Henio wspominał ludzi, którzy odeszli: Nie ma Piotra, z którym chodziło się po górach. Potężnego faceta o łagodnym usposobieniu, którego łagodność była wprost proporcjonalna do jego potężności! Nie ma Edka, który miał receptę nieomal na wszystko i nawet gdy zżerała go śmiertelna choroba, potrafił zatroskać się problemami innych ludzi, zapominając o sobie! Nie ma Irka – kumpla z pracy. Jedynego faceta, do którego pan Henio nie miał pretensji o nadmierne zdrabnianie swojego imienia, bo w jego ustach brzmiało to szczerze. Wszystkich innych, zdrabniających jego imię uważał za donosicieli, albo ludzi obrabiających mu tyłek. Bo według heniowej filozofii, nie ma najmniejszego powodu, aby kumpel, kumplowi zdrabniał imię, siląc się na obleśną czułość – chyba, że na niego donosi lub obgaduje i stara się zmniejszyć jego czujność! Irek natomiast jako jedyny był poza podejrzeniami. Nie ma już Teścia, którego papierosy suszone na piecu kaflowym, dostawały takiej mocy, że oczy wyłaziły na wierzch po zaciągnięciu się ich dymem, a zerwane i wysuszone przez niego włoskie orzechy niespotykanych rozmiarów, wiozło się do domu na drugi koniec kraju! Nie ma Teściowej, którą pamięta jako pogodną kobietę, a śliwek na słodko w occie lub pieczonego przez nią chleba nigdy nie zapomni. Nie ma Ojca, który chciał go ukształtować według swojej wizji, ale mu nie wyszło… Nie ma sąsiada krawca, obszywającego wszystkich za niewielkie pieniądze, dorabiającego w ten sposób do emerytury, który dobre słowo i życzliwość miał dla każdego za darmo! W sumie nie jest tak źle – pomyślał – skoro dobrze wspominam większość ludzi, którzy na zawsze odeszli.
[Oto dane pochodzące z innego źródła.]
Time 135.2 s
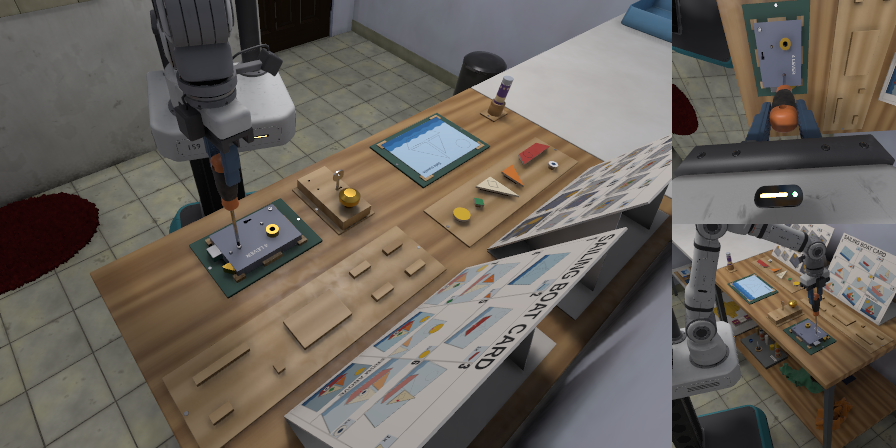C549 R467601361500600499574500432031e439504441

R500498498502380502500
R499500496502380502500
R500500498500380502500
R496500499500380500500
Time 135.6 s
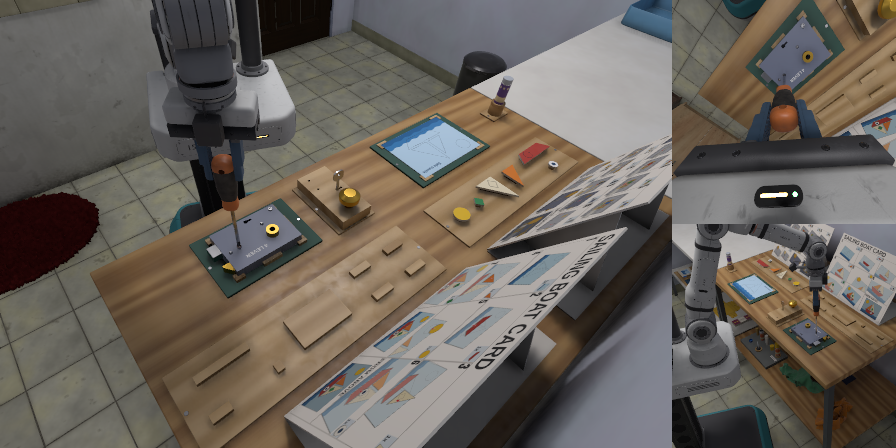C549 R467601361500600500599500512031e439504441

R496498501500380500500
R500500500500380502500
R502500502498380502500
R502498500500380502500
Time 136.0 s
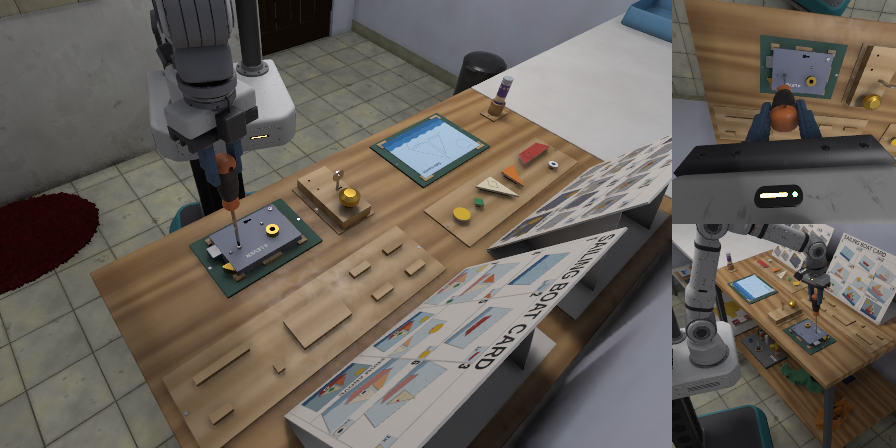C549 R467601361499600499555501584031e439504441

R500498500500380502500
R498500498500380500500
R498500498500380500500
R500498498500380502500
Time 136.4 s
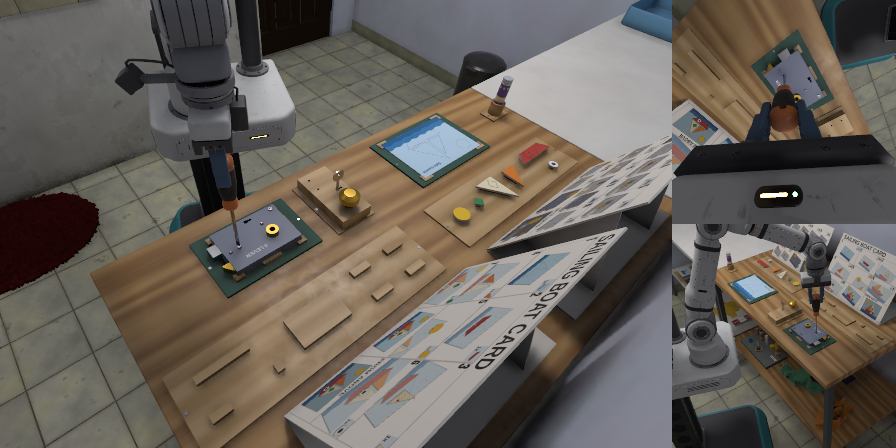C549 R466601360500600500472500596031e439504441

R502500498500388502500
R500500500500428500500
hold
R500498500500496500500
Ciekawe, co po mnie zostanie? – pomyślał po raz kolejny. Wiem! – doznał olśnienia. Poproszę bliskich, żeby moje zwłoki spopielili gdy umrę, a prochy rozrzucili na przykład nad obsadzonym burakami polem, aby oprócz składników mineralnych oraz witamin w nich zawartych. Ludzie jedzący potrawy z buraka, wchłaniali heniowe rozmyślania, jakie z nawozem oraz popiołem zasilą buraczane pole i w ten sposób prawdopodobnie on Henio przetrwałby, jako mikroskopijne cząstki materii bezkresnego Świata!!!